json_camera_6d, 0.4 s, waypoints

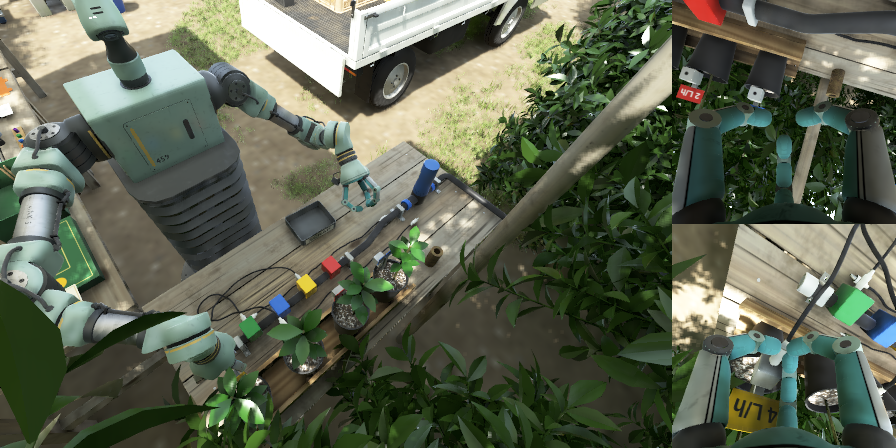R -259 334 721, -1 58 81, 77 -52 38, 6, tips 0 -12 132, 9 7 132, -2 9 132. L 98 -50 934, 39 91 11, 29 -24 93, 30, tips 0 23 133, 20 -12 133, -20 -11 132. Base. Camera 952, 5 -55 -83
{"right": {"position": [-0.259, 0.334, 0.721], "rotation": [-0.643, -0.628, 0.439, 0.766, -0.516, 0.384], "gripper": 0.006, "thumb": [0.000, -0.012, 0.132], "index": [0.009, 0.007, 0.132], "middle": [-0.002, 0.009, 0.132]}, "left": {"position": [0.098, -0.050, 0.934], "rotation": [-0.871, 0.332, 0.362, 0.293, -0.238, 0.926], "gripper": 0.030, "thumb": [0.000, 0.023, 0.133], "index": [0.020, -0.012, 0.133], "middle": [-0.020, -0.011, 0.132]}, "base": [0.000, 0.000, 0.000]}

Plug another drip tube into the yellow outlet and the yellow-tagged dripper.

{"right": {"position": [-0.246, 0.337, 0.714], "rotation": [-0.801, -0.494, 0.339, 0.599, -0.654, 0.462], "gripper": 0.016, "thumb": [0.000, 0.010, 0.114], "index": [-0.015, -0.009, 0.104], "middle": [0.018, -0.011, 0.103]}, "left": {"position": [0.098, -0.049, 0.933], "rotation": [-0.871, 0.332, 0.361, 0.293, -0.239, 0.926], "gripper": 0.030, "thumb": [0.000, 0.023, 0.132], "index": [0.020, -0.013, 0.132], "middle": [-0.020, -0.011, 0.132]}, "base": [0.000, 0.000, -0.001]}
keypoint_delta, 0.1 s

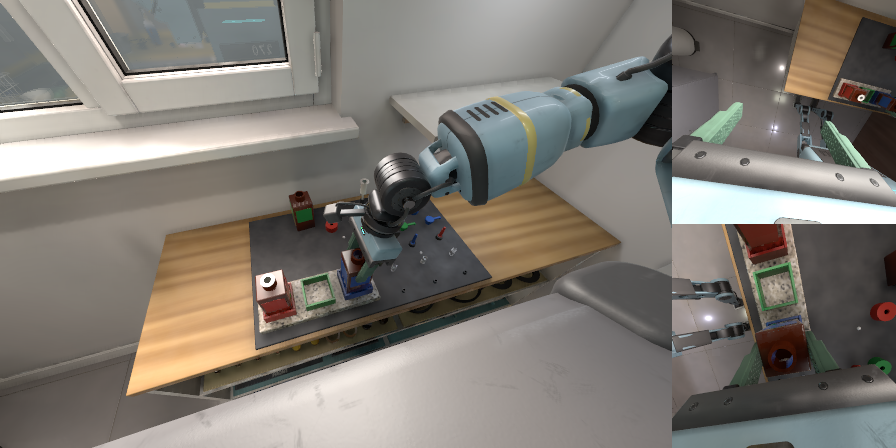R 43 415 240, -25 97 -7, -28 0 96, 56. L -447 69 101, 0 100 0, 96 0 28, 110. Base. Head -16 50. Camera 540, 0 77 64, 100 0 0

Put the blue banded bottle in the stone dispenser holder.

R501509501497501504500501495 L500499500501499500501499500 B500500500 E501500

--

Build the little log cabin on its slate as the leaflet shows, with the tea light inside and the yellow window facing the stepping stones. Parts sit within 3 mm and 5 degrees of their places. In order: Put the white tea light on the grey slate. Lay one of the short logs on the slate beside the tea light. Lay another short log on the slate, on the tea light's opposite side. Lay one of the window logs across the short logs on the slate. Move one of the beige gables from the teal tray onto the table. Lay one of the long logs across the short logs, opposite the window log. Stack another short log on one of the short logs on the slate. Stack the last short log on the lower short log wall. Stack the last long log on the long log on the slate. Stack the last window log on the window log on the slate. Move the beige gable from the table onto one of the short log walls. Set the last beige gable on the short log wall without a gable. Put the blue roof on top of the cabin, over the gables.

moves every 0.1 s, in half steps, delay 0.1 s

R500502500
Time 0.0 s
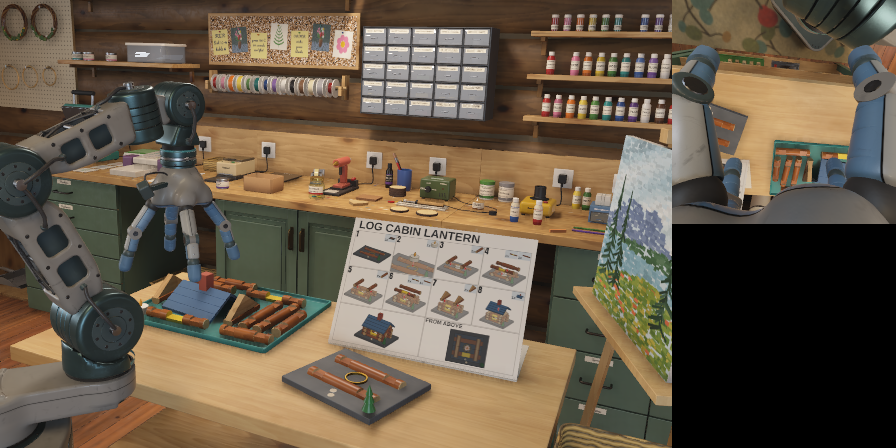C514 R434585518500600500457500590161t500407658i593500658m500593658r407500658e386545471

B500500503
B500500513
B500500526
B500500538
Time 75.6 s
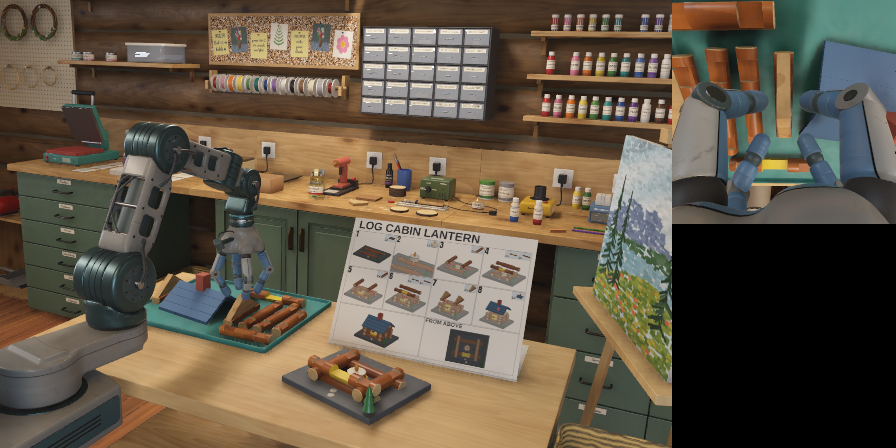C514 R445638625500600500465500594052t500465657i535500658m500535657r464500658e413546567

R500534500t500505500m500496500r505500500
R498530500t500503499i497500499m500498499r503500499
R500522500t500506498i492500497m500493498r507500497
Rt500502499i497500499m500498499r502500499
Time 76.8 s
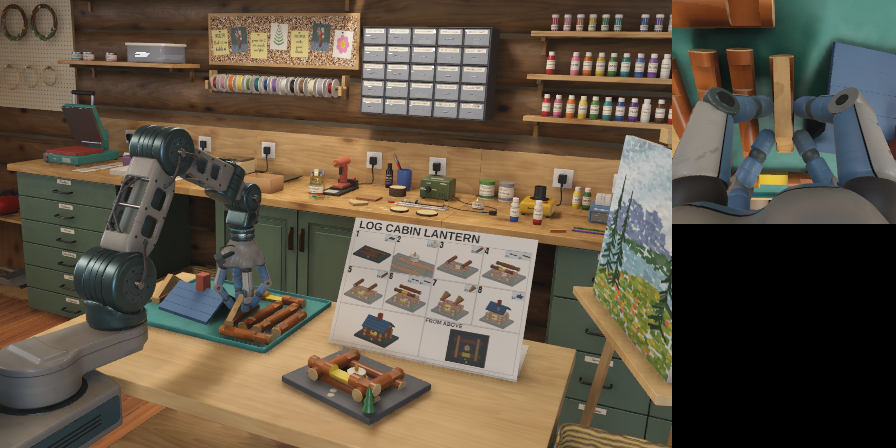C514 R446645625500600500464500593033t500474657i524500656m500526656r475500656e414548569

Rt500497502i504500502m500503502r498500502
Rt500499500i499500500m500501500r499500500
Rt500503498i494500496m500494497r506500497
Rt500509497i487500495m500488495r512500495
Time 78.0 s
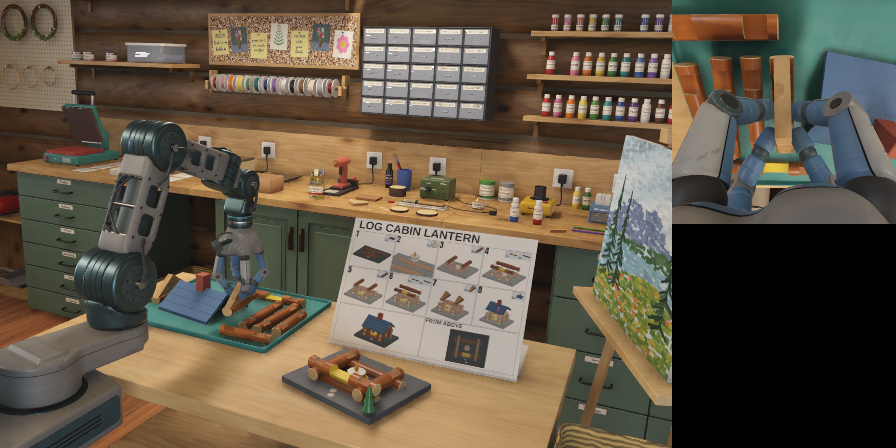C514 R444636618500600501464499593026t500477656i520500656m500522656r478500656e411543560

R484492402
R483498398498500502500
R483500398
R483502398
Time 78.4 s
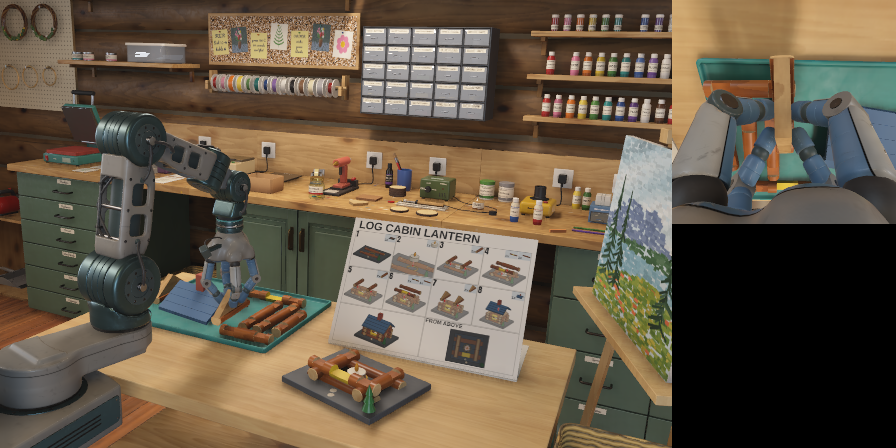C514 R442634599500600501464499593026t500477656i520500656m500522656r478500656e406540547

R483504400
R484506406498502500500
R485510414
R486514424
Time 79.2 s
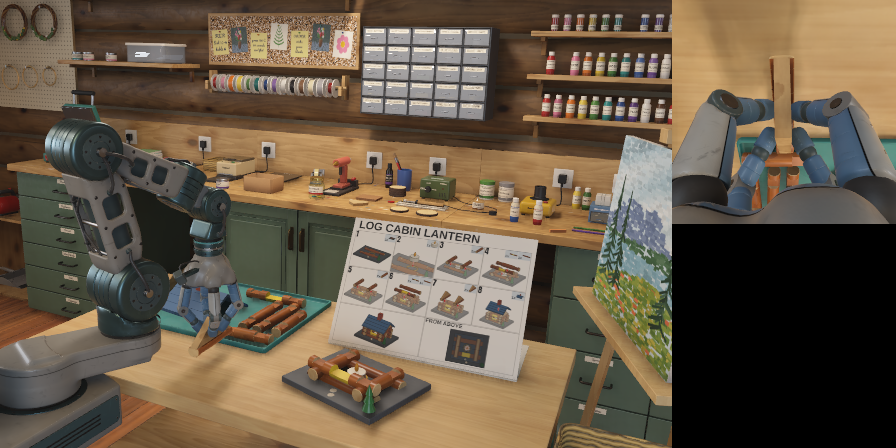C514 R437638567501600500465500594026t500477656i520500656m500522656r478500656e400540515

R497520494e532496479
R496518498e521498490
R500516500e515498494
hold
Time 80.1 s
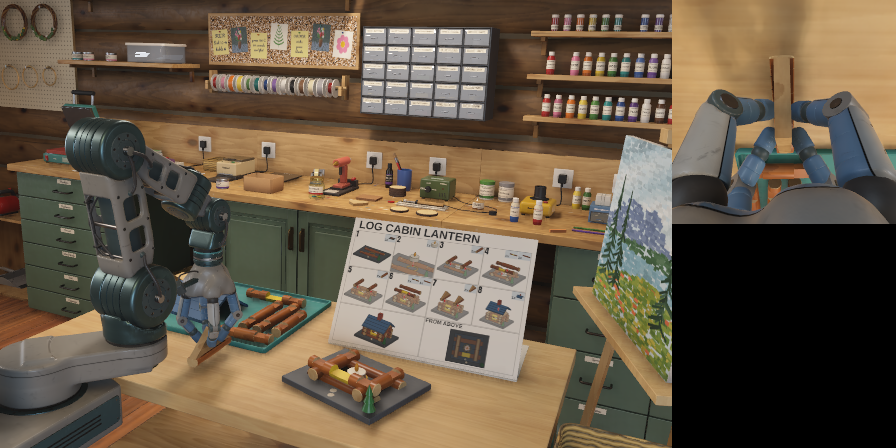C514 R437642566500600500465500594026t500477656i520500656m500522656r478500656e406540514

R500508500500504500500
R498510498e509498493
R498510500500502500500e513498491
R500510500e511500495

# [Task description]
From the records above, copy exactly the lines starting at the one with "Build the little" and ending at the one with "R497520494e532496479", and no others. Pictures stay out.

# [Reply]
Build the little log cabin on its slate as the leaflet shows, with the tea light inside and the yellow window facing the stepping stones. Parts sit within 3 mm and 5 degrees of their places. In order: Put the white tea light on the grey slate. Lay one of the short logs on the slate beside the tea light. Lay another short log on the slate, on the tea light's opposite side. Lay one of the window logs across the short logs on the slate. Move one of the beige gables from the teal tray onto the table. Lay one of the long logs across the short logs, opposite the window log. Stack another short log on one of the short logs on the slate. Stack the last short log on the lower short log wall. Stack the last long log on the long log on the slate. Stack the last window log on the window log on the slate. Move the beige gable from the table onto one of the short log walls. Set the last beige gable on the short log wall without a gable. Put the blue roof on top of the cabin, over the gables.

moves every 0.1 s, in half steps, delay 0.1 s

R500502500
Time 0.0 s
C514 R434585518500600500457500590161t500407658i593500658m500593658r407500658e386545471

B500500503
B500500513
B500500526
B500500538
Time 75.6 s
C514 R445638625500600500465500594052t500465657i535500658m500535657r464500658e413546567

R500534500t500505500m500496500r505500500
R498530500t500503499i497500499m500498499r503500499
R500522500t500506498i492500497m500493498r507500497
Rt500502499i497500499m500498499r502500499
Time 76.8 s
C514 R446645625500600500464500593033t500474657i524500656m500526656r475500656e414548569

Rt500497502i504500502m500503502r498500502
Rt500499500i499500500m500501500r499500500
Rt500503498i494500496m500494497r506500497
Rt500509497i487500495m500488495r512500495
Time 78.0 s
C514 R444636618500600501464499593026t500477656i520500656m500522656r478500656e411543560

R484492402
R483498398498500502500
R483500398
R483502398
Time 78.4 s
C514 R442634599500600501464499593026t500477656i520500656m500522656r478500656e406540547

R483504400
R484506406498502500500
R485510414
R486514424
Time 79.2 s
C514 R437638567501600500465500594026t500477656i520500656m500522656r478500656e400540515

R497520494e532496479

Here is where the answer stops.